The challenge of forecasting the onset of a mixed precipitation event and the scope of the COMET project was introduced at the Winter Weather Workshop held in December 1996.

The spectrum of Cold Air Damming (Hartfield, 1998) and its implications in precipitation type forecasting in the Virginia Piedmont was presented at the Winter Weather Workshop held in December 1997. In addition the DAMP 1.0 model for precipitation type forecasting was introduced. As described earlier in this final report this model required forecast partial thicknesses at the 1000-850 millibar, 850-700 millibar and 700-500 millibar levels and the forecast temperature at the surface, 850 millibars and 700 millibars. Preliminary findings on the performance of this model were also presented.
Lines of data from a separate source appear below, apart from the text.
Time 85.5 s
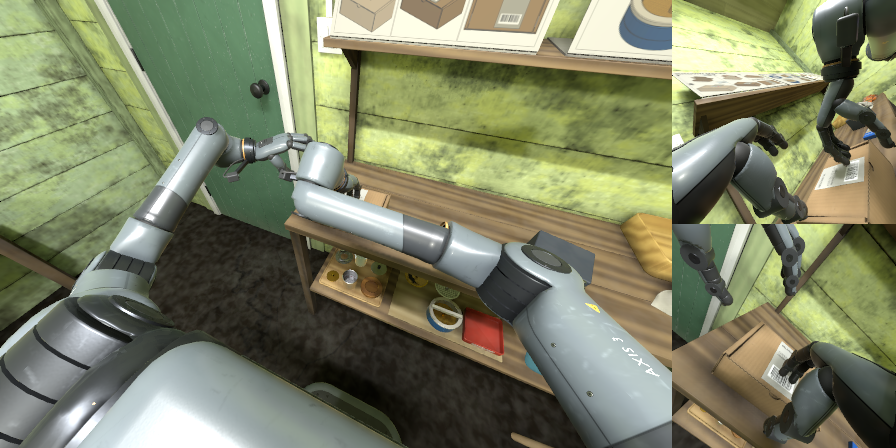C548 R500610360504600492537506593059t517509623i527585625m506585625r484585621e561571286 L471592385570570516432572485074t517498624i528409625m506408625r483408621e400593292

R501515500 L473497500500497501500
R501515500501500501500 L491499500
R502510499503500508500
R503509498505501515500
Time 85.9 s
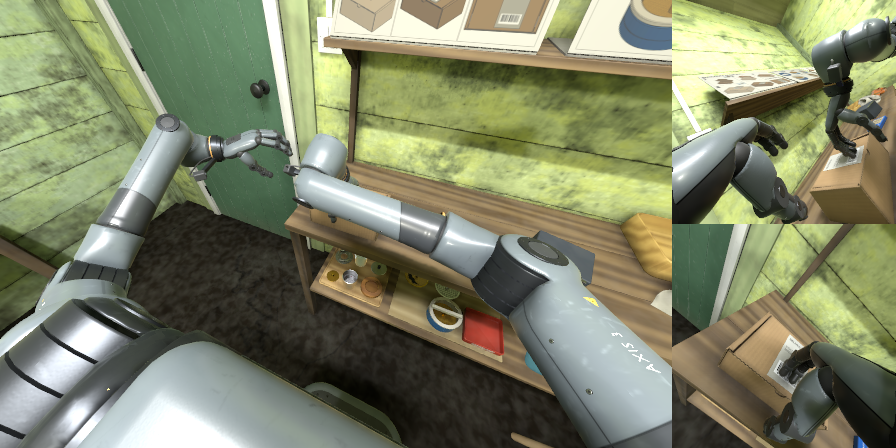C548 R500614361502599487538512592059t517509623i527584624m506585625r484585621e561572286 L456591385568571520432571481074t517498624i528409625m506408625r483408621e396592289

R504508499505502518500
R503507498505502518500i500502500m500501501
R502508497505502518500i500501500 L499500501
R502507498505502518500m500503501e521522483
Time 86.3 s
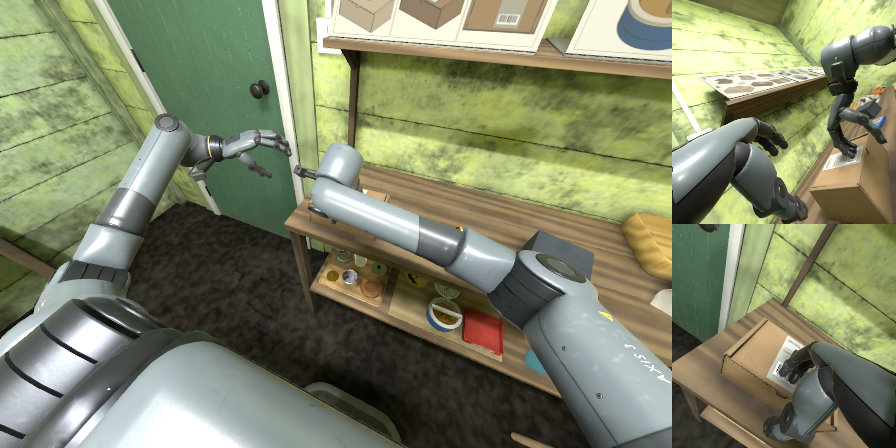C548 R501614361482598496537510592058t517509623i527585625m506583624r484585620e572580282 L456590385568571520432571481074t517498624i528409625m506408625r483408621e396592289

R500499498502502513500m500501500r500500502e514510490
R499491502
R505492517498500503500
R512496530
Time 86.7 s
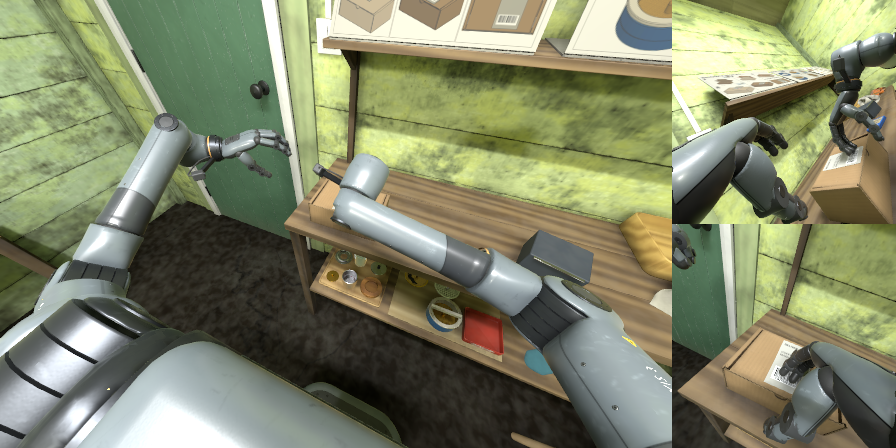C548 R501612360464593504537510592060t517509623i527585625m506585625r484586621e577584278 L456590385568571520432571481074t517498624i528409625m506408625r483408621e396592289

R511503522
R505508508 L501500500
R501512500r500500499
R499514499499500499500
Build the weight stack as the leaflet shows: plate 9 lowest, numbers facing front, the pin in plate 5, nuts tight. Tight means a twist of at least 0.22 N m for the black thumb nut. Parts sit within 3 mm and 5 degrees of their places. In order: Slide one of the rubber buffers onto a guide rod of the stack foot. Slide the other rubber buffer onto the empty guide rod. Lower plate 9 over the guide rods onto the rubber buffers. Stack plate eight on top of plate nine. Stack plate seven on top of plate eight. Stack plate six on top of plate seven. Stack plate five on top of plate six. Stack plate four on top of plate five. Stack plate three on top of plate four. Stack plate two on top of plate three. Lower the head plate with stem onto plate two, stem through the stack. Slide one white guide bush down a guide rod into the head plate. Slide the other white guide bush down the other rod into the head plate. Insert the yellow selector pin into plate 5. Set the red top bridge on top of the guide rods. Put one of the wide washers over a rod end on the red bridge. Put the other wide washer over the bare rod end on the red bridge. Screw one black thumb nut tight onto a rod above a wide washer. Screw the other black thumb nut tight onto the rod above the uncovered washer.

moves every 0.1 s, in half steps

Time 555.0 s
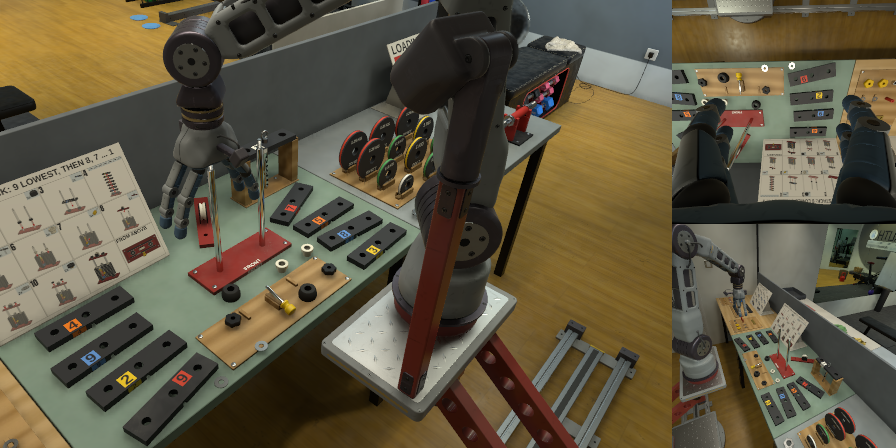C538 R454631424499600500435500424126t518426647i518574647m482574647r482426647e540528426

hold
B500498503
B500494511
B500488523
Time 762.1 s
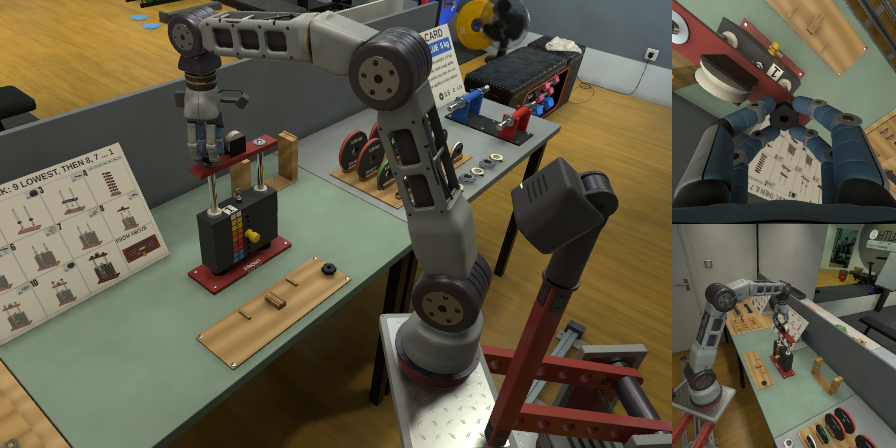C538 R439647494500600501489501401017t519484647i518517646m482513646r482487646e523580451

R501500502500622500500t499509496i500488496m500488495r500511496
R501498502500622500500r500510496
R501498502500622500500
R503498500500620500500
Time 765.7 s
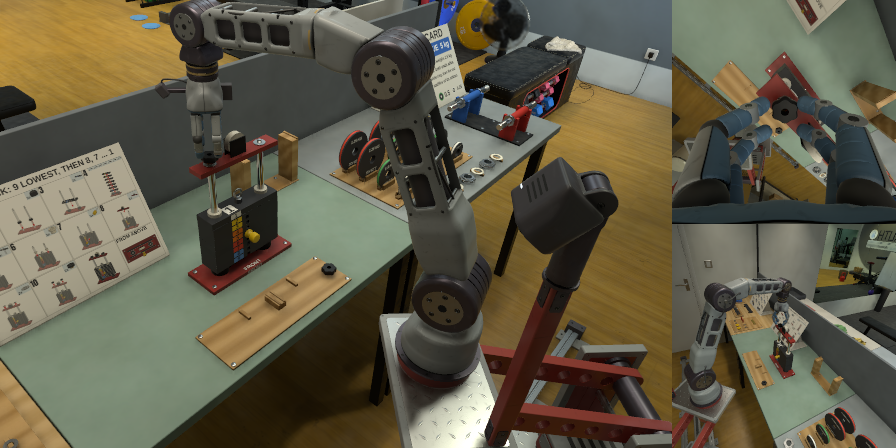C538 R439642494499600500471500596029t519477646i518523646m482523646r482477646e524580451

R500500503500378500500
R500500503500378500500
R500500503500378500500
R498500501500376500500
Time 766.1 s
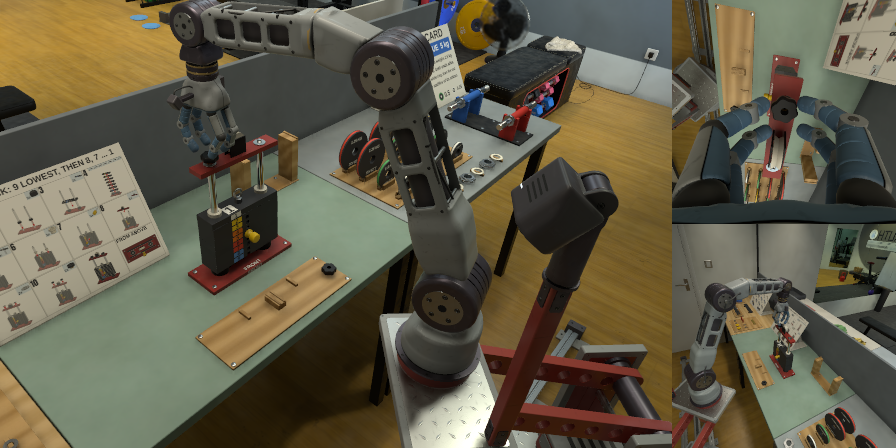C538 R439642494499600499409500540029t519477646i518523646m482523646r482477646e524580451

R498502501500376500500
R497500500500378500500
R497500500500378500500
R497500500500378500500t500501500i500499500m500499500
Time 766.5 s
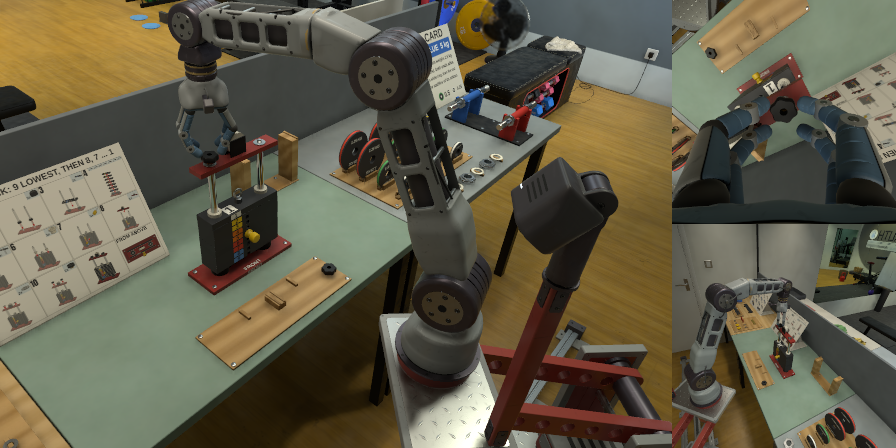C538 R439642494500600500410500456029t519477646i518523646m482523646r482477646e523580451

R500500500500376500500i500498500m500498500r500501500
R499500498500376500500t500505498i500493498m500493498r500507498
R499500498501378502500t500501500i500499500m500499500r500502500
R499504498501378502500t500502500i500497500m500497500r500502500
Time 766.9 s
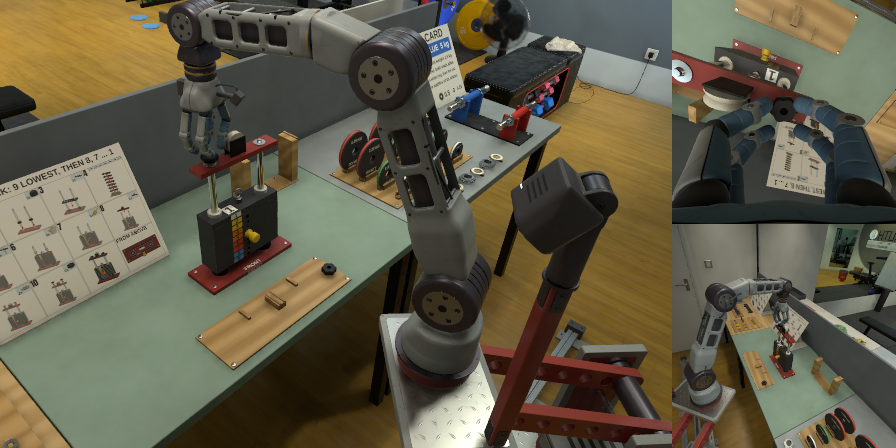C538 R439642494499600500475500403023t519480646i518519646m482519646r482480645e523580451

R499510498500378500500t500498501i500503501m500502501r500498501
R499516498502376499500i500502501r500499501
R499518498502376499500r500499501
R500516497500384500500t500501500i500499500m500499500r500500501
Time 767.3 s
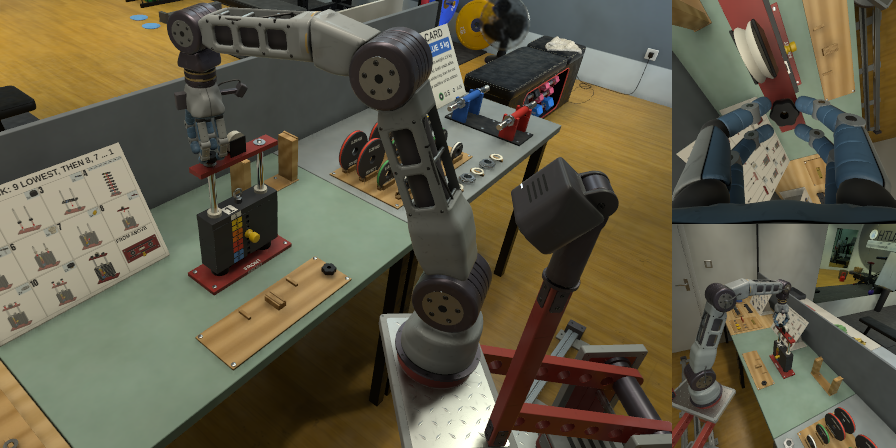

Several winter weather forecasting techniques were presented at the Winter Weather Workshop held in December 1998. A case study of embedded snow streaks in rain that occurred in January 1998 was presented. This case was noteworthy in that the DAMP 1.0 model forecast a greater than 90% probability of snow in the Richmond area based on forecast partial thicknesses in the lower levels of the atmosphere and surface, 850 and 700 millibar temperatures. The actual precipitation type was rain. The model did not account for the relatively deep warm layer that existed below 850 millibars. In addition precipitation rates and the corresponding vertical motions were too weak to tap cold air which existed above 850 millibars to sufficiently cool the column of air to support snow.

The DAMP 2.0 model for precipitation type forecasting was introduced at this Winter Weather Workshop. As described earlier this model required the forecast heights of the freezing level (up to three levels) in meters and the temperature at 850 millibars as input.